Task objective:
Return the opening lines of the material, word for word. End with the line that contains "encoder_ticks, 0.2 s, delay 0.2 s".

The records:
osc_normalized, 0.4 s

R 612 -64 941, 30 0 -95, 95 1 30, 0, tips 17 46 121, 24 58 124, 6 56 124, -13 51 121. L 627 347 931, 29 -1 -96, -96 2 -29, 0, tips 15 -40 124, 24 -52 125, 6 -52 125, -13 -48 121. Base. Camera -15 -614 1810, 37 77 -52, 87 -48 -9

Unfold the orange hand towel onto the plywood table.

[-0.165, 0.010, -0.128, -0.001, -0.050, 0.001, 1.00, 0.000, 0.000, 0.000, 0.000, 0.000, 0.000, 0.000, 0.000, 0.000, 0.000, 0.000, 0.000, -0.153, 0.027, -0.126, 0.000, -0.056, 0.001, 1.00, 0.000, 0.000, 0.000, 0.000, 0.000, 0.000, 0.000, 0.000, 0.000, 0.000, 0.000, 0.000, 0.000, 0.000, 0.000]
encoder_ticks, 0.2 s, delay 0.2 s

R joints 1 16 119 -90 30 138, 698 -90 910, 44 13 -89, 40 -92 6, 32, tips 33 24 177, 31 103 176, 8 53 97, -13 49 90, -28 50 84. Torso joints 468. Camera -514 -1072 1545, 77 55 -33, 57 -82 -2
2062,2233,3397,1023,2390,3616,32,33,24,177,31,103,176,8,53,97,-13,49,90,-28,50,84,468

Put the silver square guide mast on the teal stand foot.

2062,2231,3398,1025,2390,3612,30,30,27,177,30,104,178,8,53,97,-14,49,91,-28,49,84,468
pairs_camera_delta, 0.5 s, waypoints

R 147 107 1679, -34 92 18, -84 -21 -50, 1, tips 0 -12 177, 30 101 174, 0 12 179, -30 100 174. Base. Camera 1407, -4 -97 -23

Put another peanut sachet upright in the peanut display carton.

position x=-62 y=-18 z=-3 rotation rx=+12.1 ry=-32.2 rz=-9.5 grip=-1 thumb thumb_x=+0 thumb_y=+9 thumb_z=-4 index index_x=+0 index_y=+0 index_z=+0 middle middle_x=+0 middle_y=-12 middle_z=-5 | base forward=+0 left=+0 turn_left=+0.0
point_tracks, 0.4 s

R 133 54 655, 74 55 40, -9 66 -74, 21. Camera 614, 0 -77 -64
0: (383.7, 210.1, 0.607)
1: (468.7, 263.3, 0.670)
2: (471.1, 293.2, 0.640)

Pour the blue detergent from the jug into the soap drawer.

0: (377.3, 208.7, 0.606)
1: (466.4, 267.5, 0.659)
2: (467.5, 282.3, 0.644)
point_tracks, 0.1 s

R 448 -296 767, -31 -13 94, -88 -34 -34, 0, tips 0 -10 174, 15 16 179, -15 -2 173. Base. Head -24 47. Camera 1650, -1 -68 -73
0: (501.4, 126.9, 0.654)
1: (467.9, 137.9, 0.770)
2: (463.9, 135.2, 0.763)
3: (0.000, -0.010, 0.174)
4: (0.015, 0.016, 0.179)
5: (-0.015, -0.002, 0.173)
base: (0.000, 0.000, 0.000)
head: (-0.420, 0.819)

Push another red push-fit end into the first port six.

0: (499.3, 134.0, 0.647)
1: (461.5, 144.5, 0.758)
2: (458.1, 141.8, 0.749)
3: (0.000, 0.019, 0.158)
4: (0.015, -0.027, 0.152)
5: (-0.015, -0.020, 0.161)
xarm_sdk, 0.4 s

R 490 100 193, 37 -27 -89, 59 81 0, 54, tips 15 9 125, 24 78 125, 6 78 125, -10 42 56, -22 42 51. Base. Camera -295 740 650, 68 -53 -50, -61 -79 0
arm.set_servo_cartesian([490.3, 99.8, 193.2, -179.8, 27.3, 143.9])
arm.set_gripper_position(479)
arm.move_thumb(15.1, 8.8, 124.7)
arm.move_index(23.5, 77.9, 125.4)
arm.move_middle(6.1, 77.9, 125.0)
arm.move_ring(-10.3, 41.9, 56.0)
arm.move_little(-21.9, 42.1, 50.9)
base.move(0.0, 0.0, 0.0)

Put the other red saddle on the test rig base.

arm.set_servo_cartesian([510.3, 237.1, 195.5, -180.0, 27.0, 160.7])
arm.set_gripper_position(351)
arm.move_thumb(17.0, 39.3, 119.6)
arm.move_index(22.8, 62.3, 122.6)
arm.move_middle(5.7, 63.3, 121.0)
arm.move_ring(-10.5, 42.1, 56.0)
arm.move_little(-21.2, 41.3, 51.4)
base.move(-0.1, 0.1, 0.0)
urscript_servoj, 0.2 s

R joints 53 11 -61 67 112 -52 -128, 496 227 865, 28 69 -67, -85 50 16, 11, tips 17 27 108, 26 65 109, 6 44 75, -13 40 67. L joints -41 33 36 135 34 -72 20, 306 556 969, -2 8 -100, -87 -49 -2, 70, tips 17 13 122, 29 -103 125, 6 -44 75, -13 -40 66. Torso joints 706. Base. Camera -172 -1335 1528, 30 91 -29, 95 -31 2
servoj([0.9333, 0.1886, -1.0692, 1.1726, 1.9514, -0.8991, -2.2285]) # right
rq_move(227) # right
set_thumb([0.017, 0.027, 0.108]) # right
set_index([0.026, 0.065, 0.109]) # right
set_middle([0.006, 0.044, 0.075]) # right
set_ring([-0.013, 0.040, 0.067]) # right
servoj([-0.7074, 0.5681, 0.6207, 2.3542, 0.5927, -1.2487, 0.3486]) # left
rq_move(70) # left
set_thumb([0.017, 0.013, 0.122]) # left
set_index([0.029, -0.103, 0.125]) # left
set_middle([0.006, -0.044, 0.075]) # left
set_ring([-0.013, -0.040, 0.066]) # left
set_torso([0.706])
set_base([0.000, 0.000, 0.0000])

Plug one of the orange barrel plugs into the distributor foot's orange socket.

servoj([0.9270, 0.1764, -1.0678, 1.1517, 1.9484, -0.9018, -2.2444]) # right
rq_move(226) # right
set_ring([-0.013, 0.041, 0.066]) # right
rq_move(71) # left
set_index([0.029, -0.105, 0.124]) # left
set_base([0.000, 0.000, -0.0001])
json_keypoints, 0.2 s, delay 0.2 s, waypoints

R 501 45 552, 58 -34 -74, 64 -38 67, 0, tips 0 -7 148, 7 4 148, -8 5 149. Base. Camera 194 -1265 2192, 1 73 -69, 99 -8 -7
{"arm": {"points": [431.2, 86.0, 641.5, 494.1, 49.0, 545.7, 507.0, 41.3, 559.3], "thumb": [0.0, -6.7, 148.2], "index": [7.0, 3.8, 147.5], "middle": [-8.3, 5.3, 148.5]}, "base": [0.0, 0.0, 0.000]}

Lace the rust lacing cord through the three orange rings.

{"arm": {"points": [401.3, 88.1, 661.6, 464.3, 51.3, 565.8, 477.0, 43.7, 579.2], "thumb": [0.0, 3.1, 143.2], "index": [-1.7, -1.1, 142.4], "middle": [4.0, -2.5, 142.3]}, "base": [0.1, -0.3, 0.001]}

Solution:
osc_normalized, 0.4 s

R 612 -64 941, 30 0 -95, 95 1 30, 0, tips 17 46 121, 24 58 124, 6 56 124, -13 51 121. L 627 347 931, 29 -1 -96, -96 2 -29, 0, tips 15 -40 124, 24 -52 125, 6 -52 125, -13 -48 121. Base. Camera -15 -614 1810, 37 77 -52, 87 -48 -9

Unfold the orange hand towel onto the plywood table.

[-0.165, 0.010, -0.128, -0.001, -0.050, 0.001, 1.00, 0.000, 0.000, 0.000, 0.000, 0.000, 0.000, 0.000, 0.000, 0.000, 0.000, 0.000, 0.000, -0.153, 0.027, -0.126, 0.000, -0.056, 0.001, 1.00, 0.000, 0.000, 0.000, 0.000, 0.000, 0.000, 0.000, 0.000, 0.000, 0.000, 0.000, 0.000, 0.000, 0.000, 0.000]
encoder_ticks, 0.2 s, delay 0.2 s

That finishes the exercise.